Cowering like cowards cowering in
Concrete showers in Rikers Island
Victims, we the wolves that’s wilding
We often smilin’ at sights of violence– Run The Jewels, Run the Jewels, 2013
Non è facile individuare una relazione di causa-effetto, ammesso che ci sia. Ad ogni modo New York sta vivendo un paradosso, che è quello di una crisi carceraria proprio mentre sta tentando di “decarcerare” in vista di un punto di svolta che porti alla chiusura del complesso. C’entra la pandemia? Un po’ sì, esacerbando i problemi di vecchia data (inclusa la carenza di personale), come del resto è avvenuto ovunque. E le difficoltà crescenti osservate negli ultimi due anni vanno di pari passo, non per forza in un rapporto causale, con il ritorno della violenza in città, o per meglio dire, con l’aumento dei crimini che dal 2020 interessano New York e altre metropoli statunitensi.

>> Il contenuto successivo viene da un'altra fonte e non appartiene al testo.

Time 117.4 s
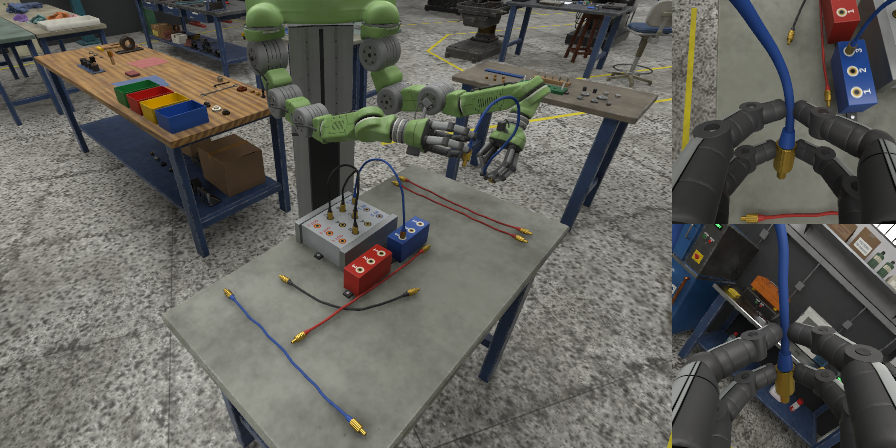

Ancora: c’entra la pandemia? Di nuovo un po’ sì, quasi inevitabilmente, ma è difficile stabilirlo con sicurezza e in termini misurabili. Di norma, dinanzi alla criminalità in ascesa, concorrono diversi fattori. Infatti ancora oggi sono oggetto di indagini le ragioni, plausibili o meno, del perché e percome i reati e gli omicidi negli Stati Uniti crebbero così tanto tra i ‘70 e i ‘90, innescando contromisure sempre più aspre da parte delle istituzioni e provocando una serie di storture che poi sono state alla base del fenomeno dell’incarcerazione di massa, una piaga specialmente per le minoranze.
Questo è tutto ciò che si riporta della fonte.